Bandiera biancorossa con l’ovazione del pubblico

16 Maggio 2015

TERAMO. Arrivano all'appuntamento un po’ in ritardo, ma l’ingresso in piazza Martiri per l’unico equipaggio teramano è trionfale. Claudio e Tiziano Alfonsi, padre e figlio di Alba Adriatica che per...

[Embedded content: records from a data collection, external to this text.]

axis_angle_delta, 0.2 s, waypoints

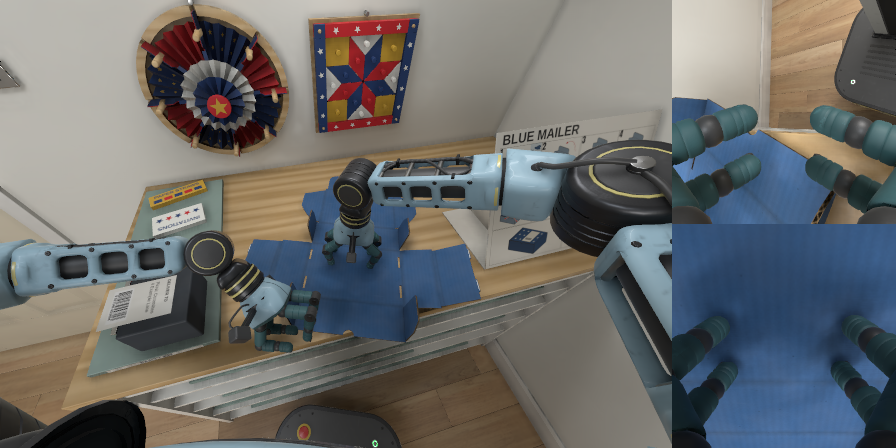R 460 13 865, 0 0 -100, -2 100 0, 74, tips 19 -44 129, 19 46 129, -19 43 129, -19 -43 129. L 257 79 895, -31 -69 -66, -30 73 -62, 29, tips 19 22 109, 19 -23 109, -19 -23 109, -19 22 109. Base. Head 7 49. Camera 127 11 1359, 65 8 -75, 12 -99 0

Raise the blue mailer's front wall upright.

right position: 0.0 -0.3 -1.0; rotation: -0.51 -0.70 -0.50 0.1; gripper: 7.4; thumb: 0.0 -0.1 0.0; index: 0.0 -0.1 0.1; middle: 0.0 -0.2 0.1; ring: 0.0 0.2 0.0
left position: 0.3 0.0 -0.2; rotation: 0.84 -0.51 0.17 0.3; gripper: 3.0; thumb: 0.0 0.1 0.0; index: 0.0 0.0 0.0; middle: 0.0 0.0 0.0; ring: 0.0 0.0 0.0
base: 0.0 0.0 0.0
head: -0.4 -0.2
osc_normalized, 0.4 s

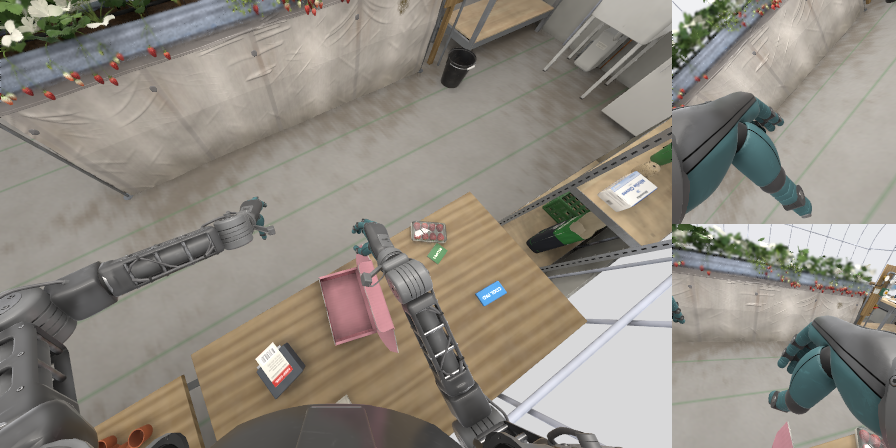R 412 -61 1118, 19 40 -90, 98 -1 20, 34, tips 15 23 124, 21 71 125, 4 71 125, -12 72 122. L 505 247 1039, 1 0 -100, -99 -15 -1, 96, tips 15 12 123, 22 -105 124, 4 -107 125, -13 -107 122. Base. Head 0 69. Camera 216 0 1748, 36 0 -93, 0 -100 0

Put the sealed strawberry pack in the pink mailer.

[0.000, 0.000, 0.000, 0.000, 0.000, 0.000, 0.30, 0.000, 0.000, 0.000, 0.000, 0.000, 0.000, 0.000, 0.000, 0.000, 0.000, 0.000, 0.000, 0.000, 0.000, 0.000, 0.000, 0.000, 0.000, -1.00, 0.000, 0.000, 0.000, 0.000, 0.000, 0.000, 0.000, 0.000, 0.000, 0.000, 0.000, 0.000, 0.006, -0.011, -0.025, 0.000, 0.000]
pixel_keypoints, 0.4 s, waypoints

TERAMO. Arrivano all'appuntamento un po’ in ritardo, ma l’ingresso in piazza Martiri per l’unico equipaggio teramano è trionfale. Claudio e Tiziano Alfonsi, padre e figlio di Alba Adriatica che per la prima volta partecipano alla Mille Miglia, arrivano sventolando dal finestrimo della Maserati A6 1500 del ’49, una bandiera biancorossa. L'omaggio alla promozione del Teramo calcio in serie B rende ancora più caloroso l'applauso del pubblico che li accoglie nel cuore della città. «Siete bellissimi», affema Tiziano, «è una sensazione straordinaria». Per loro è il coronamento di un sogno cullato nella passione per i motori. «È un’emozione unica», sono le parole di Claudio, «grazie di cuore». La corsa è stata insidiosa e costellata da difficoltà. «Per due volte è andata la batteria e il serbatoio perde benzina», rivela Claudio, «ma andiamo avanti lo stesso». Ad assisterli lungo il percorso è Enrico Gramenzi, titolare della storica officina di Castelnuovo specializzata nella manutenzione di Ferrari e Maserati. È lui ad avere in custodia l’auto con cui i piloti teramani sono in gara. La Maserati con cui partecipano alla Mille Miglia è un esemplare raro: si classificò terza alla Targa Florio del 1951 prima di essere venduta negli Stati Uniti e rientrare in Italia negli anni ’80. (g.d.m.)